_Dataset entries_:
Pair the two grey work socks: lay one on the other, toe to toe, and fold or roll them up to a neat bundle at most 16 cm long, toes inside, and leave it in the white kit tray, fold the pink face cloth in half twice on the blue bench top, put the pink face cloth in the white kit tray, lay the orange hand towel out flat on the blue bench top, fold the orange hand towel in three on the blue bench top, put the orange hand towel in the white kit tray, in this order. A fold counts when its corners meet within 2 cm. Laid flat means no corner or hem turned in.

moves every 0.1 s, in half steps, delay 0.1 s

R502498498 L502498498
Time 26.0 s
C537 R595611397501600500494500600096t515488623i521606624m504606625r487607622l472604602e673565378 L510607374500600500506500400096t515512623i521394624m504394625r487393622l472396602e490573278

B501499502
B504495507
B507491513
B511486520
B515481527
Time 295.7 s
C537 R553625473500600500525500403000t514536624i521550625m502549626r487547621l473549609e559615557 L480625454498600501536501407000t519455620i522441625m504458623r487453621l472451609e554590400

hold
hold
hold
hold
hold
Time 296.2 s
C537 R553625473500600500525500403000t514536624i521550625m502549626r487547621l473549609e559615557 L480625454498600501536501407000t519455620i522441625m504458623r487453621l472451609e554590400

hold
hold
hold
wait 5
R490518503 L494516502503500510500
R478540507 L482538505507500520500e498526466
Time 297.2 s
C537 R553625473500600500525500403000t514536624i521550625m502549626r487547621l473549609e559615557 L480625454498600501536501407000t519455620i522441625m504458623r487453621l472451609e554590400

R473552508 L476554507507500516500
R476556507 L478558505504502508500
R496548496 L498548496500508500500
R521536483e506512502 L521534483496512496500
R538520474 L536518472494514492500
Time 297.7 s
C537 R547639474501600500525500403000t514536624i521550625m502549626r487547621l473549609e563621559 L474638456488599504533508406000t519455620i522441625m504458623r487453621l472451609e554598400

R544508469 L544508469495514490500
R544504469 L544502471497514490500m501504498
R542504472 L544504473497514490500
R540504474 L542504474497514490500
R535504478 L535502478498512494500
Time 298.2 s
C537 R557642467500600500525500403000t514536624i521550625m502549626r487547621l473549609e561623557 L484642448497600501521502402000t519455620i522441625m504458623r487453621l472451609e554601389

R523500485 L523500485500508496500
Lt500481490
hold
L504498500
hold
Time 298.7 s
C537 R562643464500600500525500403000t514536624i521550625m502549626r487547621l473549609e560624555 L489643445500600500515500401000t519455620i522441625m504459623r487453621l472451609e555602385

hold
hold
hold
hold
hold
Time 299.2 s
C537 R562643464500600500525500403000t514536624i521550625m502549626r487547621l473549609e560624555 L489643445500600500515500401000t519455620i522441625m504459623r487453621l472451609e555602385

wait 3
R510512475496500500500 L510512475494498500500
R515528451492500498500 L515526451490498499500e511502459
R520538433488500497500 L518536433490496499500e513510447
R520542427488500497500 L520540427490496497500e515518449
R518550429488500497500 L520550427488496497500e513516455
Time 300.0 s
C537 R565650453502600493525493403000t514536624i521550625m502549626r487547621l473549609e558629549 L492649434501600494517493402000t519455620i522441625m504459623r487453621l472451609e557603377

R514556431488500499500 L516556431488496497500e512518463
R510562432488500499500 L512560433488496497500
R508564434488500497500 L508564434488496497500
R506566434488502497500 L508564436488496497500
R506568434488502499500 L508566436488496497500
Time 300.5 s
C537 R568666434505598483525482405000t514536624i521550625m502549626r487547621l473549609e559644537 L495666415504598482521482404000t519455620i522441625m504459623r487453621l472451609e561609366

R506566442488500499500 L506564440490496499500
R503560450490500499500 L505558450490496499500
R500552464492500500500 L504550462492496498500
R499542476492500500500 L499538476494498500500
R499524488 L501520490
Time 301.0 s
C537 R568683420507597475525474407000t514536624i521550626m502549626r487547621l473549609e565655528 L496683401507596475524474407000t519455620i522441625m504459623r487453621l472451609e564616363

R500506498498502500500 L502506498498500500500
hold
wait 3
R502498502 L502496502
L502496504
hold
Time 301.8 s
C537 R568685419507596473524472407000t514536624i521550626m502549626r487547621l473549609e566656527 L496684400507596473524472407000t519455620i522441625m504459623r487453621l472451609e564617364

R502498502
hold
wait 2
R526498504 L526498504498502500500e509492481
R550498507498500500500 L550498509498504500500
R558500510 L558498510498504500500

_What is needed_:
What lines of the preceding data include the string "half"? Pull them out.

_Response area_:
Pair the two grey work socks: lay one on the other, toe to toe, and fold or roll them up to a neat bundle at most 16 cm long, toes inside, and leave it in the white kit tray, fold the pink face cloth in half twice on the blue bench top, put the pink face cloth in the white kit tray, lay the orange hand towel out flat on the blue bench top, fold the orange hand towel in three on the blue bench top, put the orange hand towel in the white kit tray, in this order. A fold counts when its corners meet within 2 cm. Laid flat means no corner or hem turned in.
moves every 0.1 s, in half steps, delay 0.1 s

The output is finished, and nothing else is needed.